Authors Matt Rabin and Robert Hicks explain the importance of replacing fluids when on a bike ride
Beginning training or competition with adequate hydration levels is paramount. Ensuring you have an optimised pre-hydration status will limit the risk of dehydration more efficiently than trying to hydrate while on the bike. What you’ve consumed over the last 24 hours will influence your hydration. Certain foods and fluids contain higher amounts of water than others, while some can promote fluid loss. Alcohol, for example, has diuretic properties that encourage the body to pass fluids.
Drink 500ml of water as soon as you wake up to replace the fluids your body lost overnight through respiration
Drink an additional 500ml of water two to three hours before you get on the bike. Drinking several hours before riding gives your body sufficient time to excrete any excess fluid that hasn’t been absorbed by the body
Although it sounds simplistic, passing urine is a reliable indicator of hydration status. It’s a good idea to check the colour of your urine. It should be a pale straw-like colour. Anything paler, and you may have taken on too much fluid; anything darker, and you haven’t taken on enough.
Drinking on the go
To avoid dehydration and hyponatremia, the two ends of the scale, current trends advise drinking at a rate that replaces the majority of sweat losses. But how do you know how much you’re sweating? Not an easy question to answer because there are so many factors that influence our sweat rates, from the outside temperature or your diet to the humidity in the air. Other factors such as your hydration status, fitness levels, body weight and clothing all play a role in how much you sweat.

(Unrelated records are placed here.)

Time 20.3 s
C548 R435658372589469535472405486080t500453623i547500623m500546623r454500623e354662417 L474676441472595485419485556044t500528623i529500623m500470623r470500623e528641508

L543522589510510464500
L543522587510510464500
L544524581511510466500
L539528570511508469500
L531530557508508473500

Your hydration needs should be suited to you. Everyone is different and hydration is all about understanding how much you sweat and what is needed to cater to your specific needs. The content of sweat varies widely between people too. While all sweat contains salts, known as electrolytes, some cyclists naturally have more salty sweat than others. Electrolytes are a combination of essential salts, which aid muscle contraction and relaxation. They also help to keep the nervous and cardiac system functioning and they need replacing when they’re lost in sweat. There are four main electrolytes – sodium, chloride, potassium and magnesium – all with different jobs and roles to play, but it’s sodium that has the most important role, helping maintain the fluid balance of the body.
Sodium in sweat is measured in millimoles per litre (mmol/l), and concentrations can vary from anywhere between 15 to 93 mmol/l. To find out how much you sweat and the content of your sweat, you’ll need to undergo a laboratory test.
Applying the advice
Under 60 minutes: Hydration status is not a huge concern assuming you start in a hydrated state, unless you’re riding at high intensity and it’s hot outside.
Up to 90 minutes: Water is fine and effective at maintaining hydration levels, and drinking to thirst will be fine.
Over 90 minutes: It’s advisable to consume a sports drink with a carbohydrate content of 4–8% (4–8 g/100 ml). Known as ‘isotonic’ drinks, they contain a similar concentration of salt and sugar as the human body, so are absorbed by the body as quickly as water. These drinks cover all bases, providing hydration, fuel and electrolytes, all key to performance when you’re going hard on the bike.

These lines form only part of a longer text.